Khaled Meshaal, yang mendahului Haniyeh sebagai pemimpin blok politik Hamas dari 1996 hingga 2017, awalnya dianggap sebagai pengganti yang mungkin, namun kekuasaannya “naik turun” dan dia tidak memiliki pengaruh yang pernah dimilikinya, kata Rahman.
Dibandingkan dengan keterlibatan Haniyeh dan Meshaal, Sinwar dipandang sebagai sosok yang tegas.
“Meshaal dan Sinwar mewakili dua arah berbeda dalam Hamas. Meshaal lebih berhati-hati dan pragmatis dalam hubungannya dengan Iran dan sekutunya, sementara Sinwar meyakini bahwa tidak ada alternatif selain bersekutu dengan Iran dan Hezbollah,” kata Awad.
“Secara organisasional, Sinwar mewakili kontinuitas daripada perubahan,” katanya, Sinwar dan Haniyeh berbagi “kebijakan luar negeri yang sama dan posisi terhadap Iran dan sekutunya”.
Negosiasi gencatan senjata masih bisa berkembang dengan Sinwar sebagai pemimpin, meskipun hambatan utama dalam beberapa bulan terakhir, menurut para analis, berasal dari pihak Israel.
Eskalasi berulang Israel, terutama pembunuhan Haniyeh, telah membuat negosiasi gencatan senjata semakin sulit.
“Dalam beberapa hal, negosiasi sudah menjadi sandiwara,” kata Rahman. “Netanyahu telah menghadirkan hambatan dalam setiap kesempatan untuk sebuah kesepakatan, termasuk, tentu saja, membunuh Haniyeh yang memimpin negosiasi. Meskipun begitu, sandera tidak ditahan oleh Haniyeh, tetapi oleh mereka [Hamas] di Gaza. Jadi saya pikir ada cara negosiasi masih bisa dilakukan, baik melalui utusan yang berhubungan dengan para pemimpin di Gaza, atau dengan memberdayakan seorang negosiator di luar wilayah.”
Sementara pejabat Israel masih memiliki Sinwar dalam daftar buruannya, penunjukan nya sebagai kepala Hamas mungkin tidak banyak mengubah proses negosiasi.

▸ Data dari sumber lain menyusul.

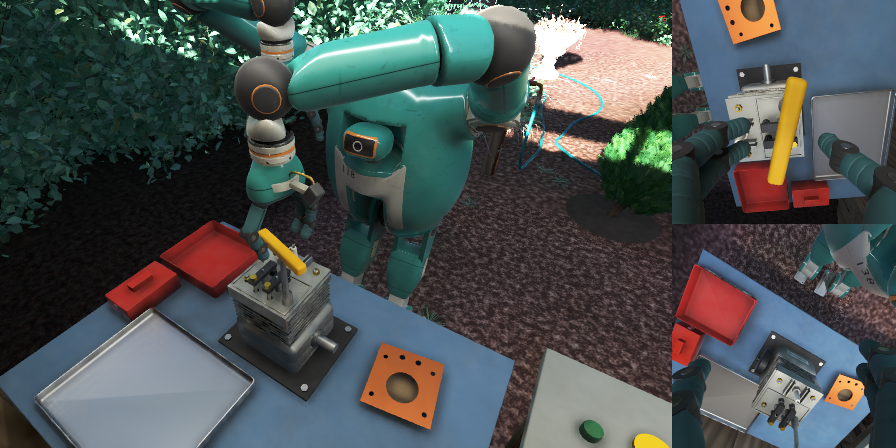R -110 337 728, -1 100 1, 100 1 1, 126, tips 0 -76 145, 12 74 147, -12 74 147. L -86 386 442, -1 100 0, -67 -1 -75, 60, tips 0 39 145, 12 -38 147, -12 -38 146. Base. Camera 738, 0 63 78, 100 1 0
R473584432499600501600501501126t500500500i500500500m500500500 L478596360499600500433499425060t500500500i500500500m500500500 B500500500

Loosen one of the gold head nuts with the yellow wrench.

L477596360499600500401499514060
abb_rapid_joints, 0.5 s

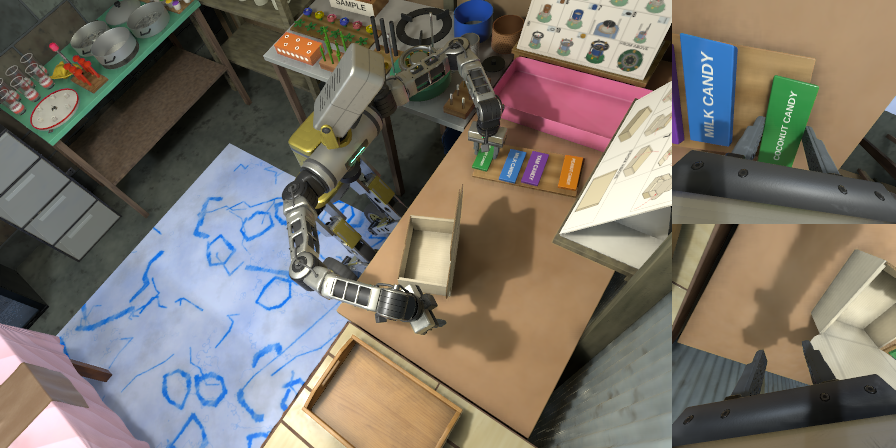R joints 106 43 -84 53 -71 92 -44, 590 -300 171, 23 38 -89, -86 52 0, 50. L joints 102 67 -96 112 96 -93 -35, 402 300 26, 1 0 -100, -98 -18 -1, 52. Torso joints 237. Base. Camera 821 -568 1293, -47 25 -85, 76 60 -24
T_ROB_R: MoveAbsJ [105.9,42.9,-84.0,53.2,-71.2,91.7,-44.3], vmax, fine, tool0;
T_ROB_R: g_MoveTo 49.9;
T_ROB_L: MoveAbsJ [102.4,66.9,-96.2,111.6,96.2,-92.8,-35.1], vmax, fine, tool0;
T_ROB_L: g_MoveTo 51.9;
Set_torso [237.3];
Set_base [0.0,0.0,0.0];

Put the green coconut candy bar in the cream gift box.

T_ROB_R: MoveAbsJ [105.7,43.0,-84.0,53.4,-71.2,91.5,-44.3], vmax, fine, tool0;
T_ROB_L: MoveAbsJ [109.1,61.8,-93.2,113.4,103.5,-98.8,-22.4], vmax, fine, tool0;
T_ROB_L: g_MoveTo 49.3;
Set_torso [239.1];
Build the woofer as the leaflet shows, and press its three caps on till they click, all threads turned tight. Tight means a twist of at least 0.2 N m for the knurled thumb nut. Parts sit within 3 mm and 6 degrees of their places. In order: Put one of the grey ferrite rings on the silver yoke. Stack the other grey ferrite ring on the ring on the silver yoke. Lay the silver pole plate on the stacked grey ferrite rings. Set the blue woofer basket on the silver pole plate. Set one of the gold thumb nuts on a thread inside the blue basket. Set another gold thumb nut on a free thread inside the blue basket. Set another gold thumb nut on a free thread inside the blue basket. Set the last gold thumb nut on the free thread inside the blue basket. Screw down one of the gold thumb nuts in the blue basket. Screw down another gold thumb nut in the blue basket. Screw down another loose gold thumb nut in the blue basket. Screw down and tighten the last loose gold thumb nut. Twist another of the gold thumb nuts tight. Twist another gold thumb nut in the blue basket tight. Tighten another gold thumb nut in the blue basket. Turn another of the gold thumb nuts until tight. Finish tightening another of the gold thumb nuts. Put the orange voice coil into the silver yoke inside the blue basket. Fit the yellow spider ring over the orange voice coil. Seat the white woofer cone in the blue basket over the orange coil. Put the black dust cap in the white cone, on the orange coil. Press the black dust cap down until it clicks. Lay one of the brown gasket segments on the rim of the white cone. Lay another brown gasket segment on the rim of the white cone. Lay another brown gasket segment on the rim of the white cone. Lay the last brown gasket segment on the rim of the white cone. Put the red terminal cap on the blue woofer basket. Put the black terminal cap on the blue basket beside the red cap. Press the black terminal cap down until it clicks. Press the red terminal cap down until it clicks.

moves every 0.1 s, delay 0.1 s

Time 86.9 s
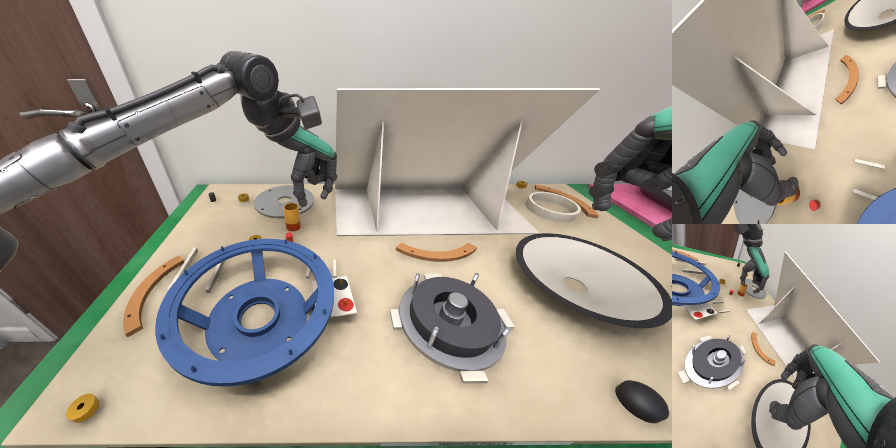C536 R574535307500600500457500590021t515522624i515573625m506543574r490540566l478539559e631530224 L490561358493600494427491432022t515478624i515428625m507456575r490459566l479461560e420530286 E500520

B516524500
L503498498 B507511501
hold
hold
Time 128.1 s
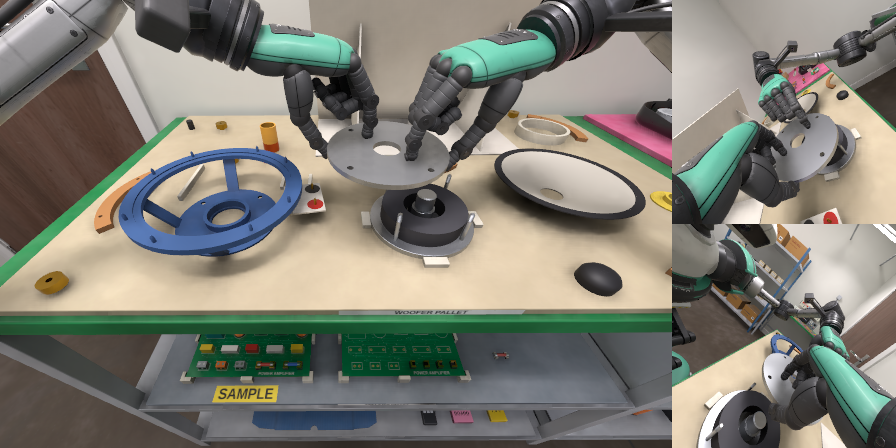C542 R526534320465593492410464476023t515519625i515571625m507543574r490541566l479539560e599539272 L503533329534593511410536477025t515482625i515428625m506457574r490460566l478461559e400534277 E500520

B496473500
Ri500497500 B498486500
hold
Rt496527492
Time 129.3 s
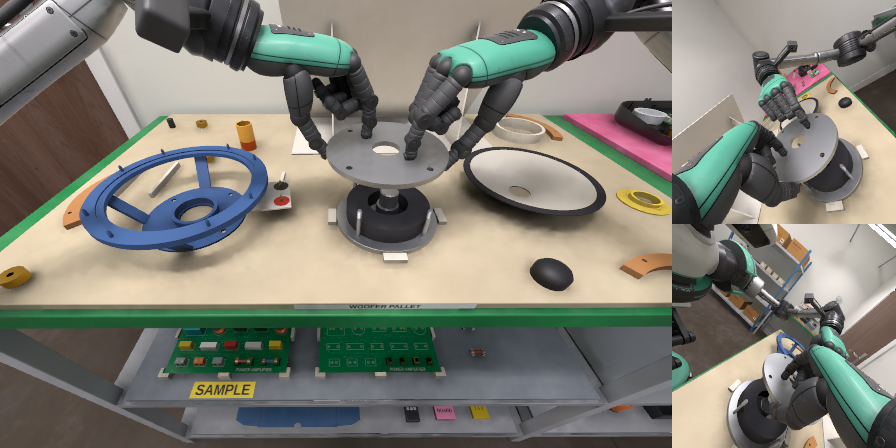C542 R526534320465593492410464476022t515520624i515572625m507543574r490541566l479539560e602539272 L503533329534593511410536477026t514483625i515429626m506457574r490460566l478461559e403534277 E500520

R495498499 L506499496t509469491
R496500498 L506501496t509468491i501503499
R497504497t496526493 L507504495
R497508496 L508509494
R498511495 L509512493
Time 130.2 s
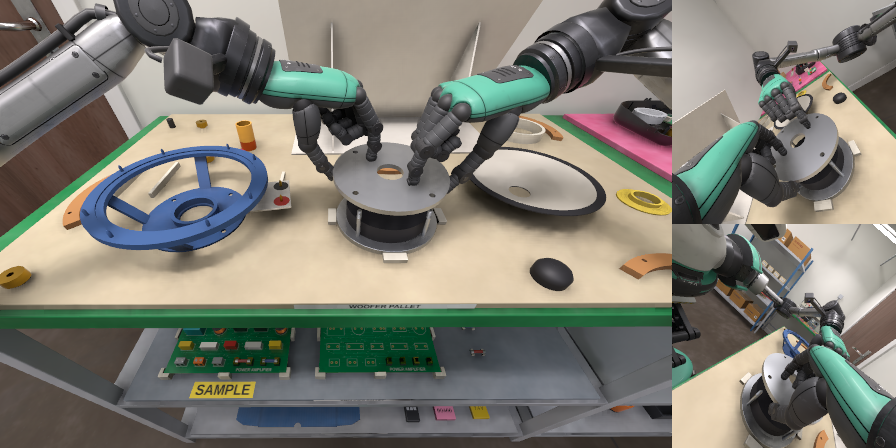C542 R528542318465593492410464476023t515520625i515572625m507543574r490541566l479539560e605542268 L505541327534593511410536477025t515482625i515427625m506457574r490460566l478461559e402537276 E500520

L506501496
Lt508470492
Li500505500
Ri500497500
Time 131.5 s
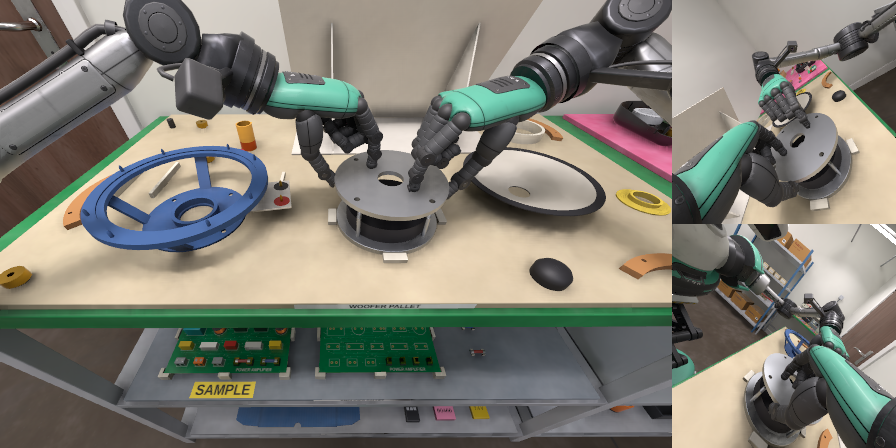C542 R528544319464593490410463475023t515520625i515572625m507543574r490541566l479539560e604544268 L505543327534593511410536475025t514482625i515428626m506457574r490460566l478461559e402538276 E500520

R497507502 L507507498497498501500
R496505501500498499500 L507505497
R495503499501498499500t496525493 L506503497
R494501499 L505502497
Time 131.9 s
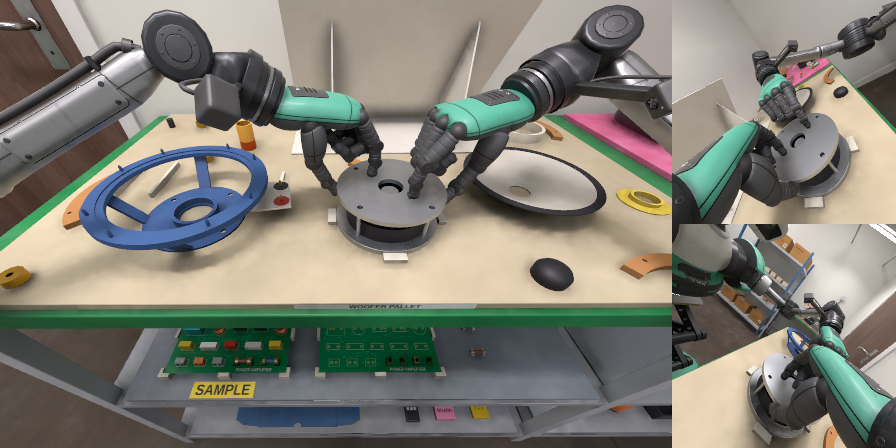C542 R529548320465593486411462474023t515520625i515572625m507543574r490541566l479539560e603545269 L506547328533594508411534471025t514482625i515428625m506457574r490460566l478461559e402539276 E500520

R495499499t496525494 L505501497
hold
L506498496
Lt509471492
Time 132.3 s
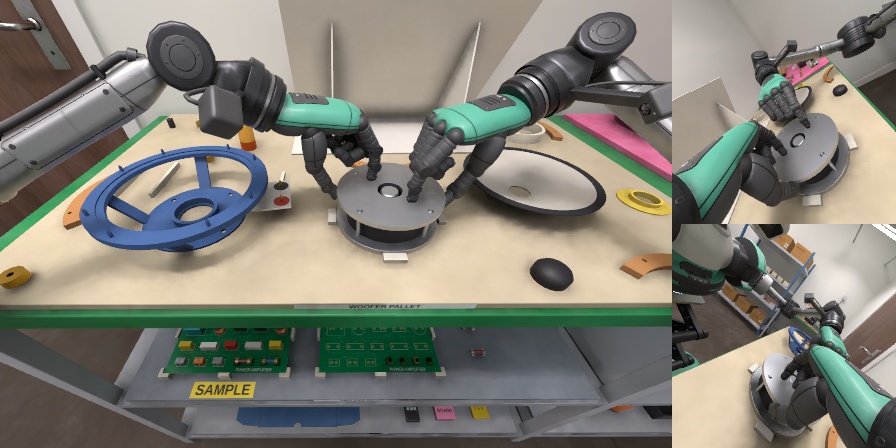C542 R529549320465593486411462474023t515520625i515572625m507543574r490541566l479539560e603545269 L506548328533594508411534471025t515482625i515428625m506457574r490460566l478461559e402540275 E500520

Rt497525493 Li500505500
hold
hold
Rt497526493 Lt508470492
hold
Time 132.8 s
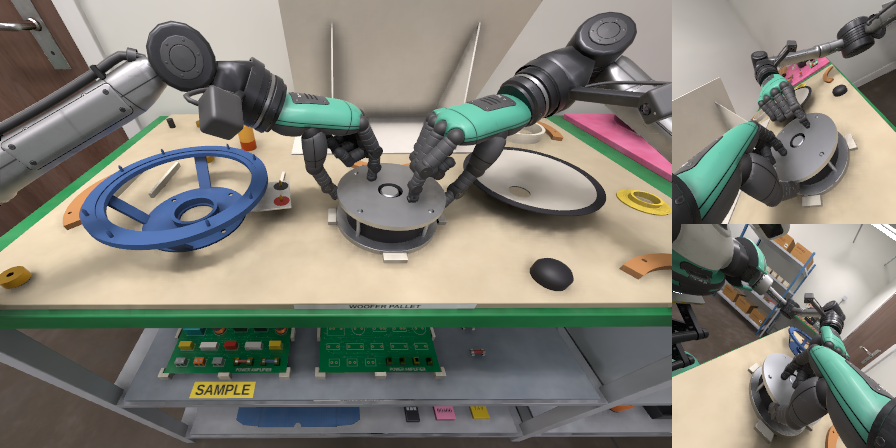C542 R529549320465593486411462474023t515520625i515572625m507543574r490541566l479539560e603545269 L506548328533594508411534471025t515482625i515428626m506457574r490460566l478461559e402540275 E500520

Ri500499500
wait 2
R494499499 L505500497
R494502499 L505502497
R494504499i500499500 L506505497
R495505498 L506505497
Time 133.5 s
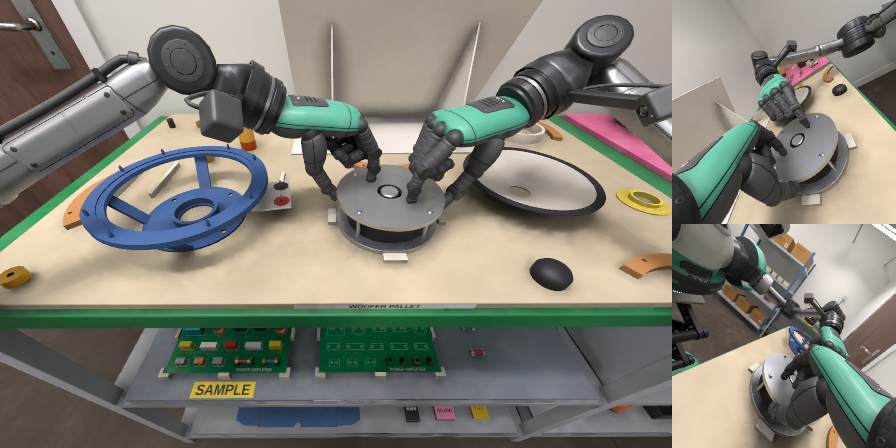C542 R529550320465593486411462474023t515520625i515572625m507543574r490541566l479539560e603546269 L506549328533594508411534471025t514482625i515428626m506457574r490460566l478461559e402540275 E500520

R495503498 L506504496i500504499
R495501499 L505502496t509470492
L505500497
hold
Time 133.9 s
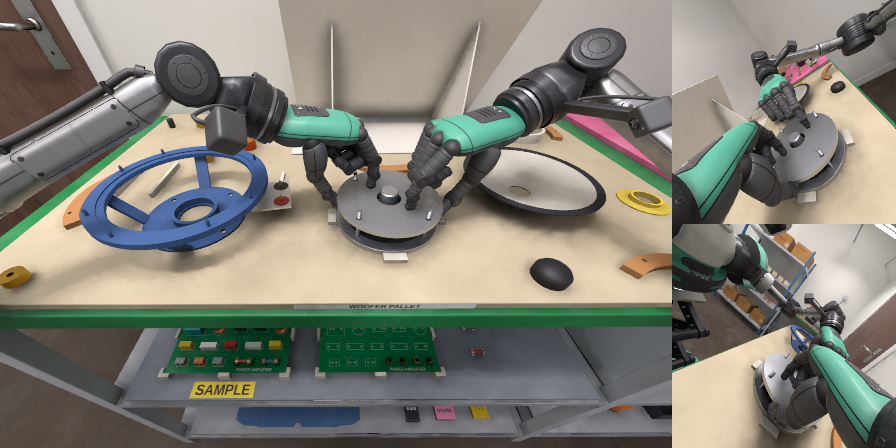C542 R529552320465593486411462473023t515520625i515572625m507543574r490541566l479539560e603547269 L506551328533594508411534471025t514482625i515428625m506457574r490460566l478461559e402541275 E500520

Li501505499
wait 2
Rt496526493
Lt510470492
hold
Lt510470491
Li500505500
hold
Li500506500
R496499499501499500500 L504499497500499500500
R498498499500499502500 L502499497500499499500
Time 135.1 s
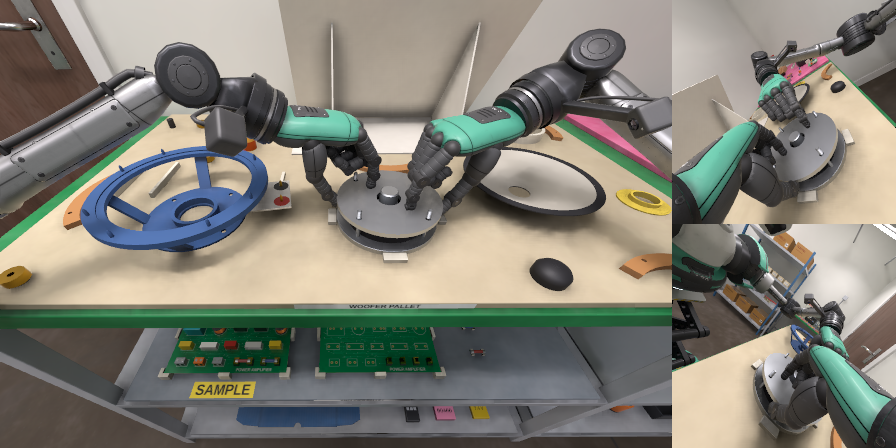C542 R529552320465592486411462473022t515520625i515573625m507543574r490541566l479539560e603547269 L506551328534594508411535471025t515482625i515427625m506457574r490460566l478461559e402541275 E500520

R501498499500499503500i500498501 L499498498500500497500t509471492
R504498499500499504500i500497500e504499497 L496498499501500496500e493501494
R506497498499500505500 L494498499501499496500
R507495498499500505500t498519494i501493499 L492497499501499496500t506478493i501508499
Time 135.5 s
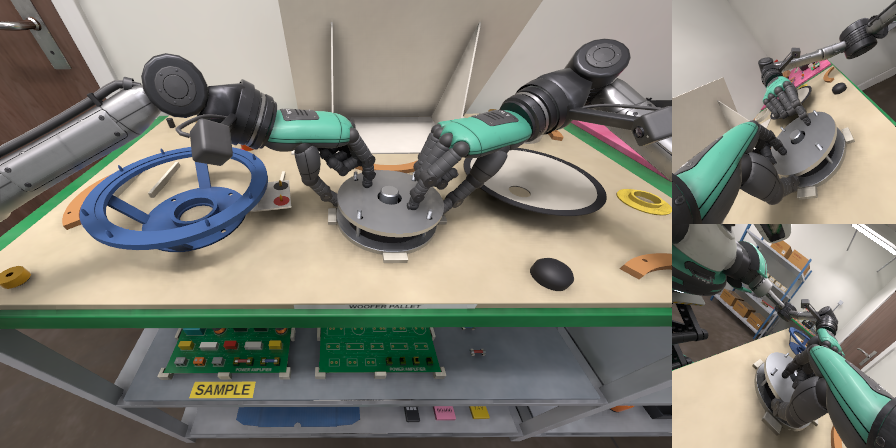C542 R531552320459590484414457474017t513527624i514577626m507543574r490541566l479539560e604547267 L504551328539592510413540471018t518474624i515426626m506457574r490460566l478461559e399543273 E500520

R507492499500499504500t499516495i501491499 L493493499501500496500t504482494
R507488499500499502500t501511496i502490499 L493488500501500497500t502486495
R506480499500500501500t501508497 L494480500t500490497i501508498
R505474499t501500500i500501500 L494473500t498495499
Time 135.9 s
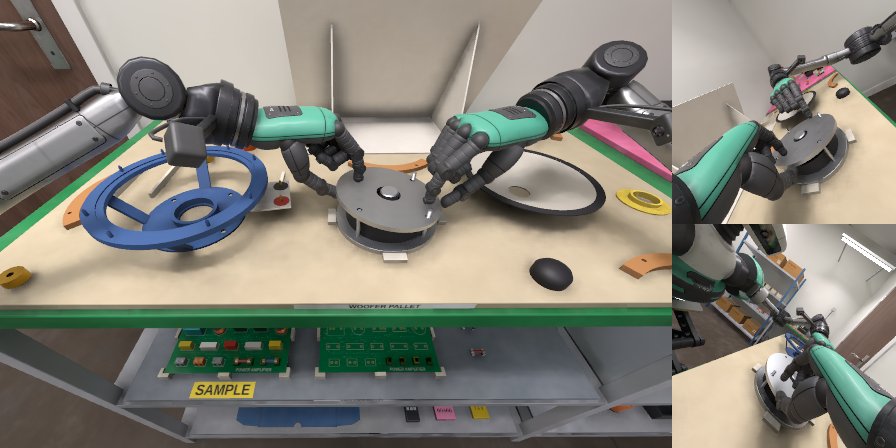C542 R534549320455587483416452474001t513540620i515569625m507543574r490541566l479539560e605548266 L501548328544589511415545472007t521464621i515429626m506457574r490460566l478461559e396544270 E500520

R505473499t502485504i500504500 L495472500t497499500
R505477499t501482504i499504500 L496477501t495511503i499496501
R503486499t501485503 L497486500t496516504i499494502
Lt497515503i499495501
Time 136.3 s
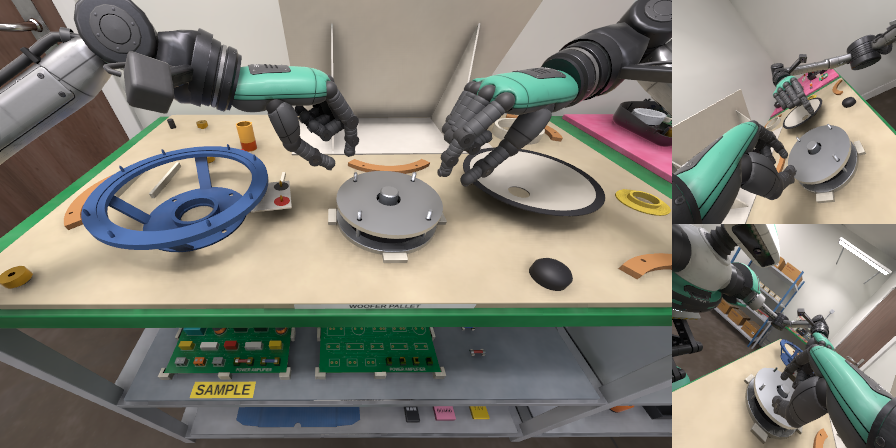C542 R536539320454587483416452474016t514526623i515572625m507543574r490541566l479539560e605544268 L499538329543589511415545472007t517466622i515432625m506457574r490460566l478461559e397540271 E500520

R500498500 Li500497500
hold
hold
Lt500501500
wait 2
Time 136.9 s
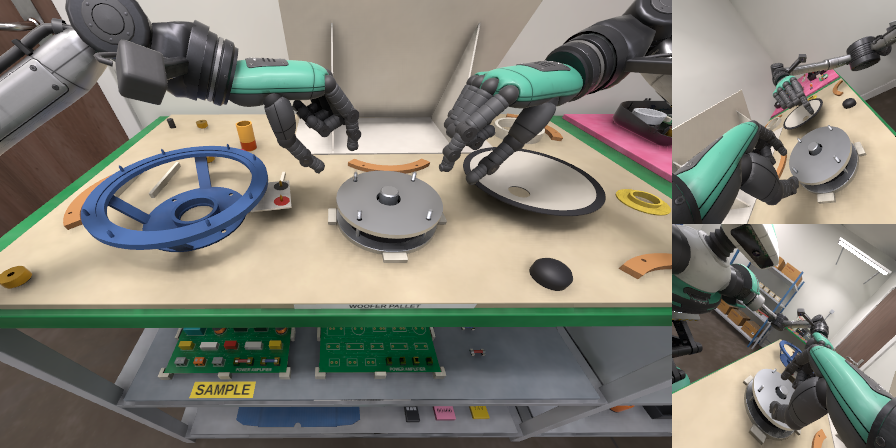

“Paling tidak secara resmi, Israel tidak bernegosiasi langsung dengan Hamas, dengan alasan tidak boleh ada negosiasi langsung dengan organisasi teroris,” kata Eyal Lurie-Pardes, seorang rekan kunjungan di Program Palestina dan Palestina-Israel di Institut Timur Tengah, kepada Al Jazeera. “Di masa lalu, setiap kesepakatan yang dicapai dengan Hamas selalu dilakukan dengan bantuan pihak ketiga … tidak mungkin penugasan Sinwar akan mengubah sikap Israel.”
Dan saat perang memasuki bulan ke-11, kampanye terus-menerus Israel yang merusak di Gaza dan pembunuhan Haniyeh belum banyak mengurangi pengaruh Sinwar terhadap Hamas atau di wilayah tersebut.
“Kita dapat melihat dari hasil 7 Oktober dan semua yang telah terjadi, Sinwar dan para keras kepala yang kini meningkat,” kata Rahman.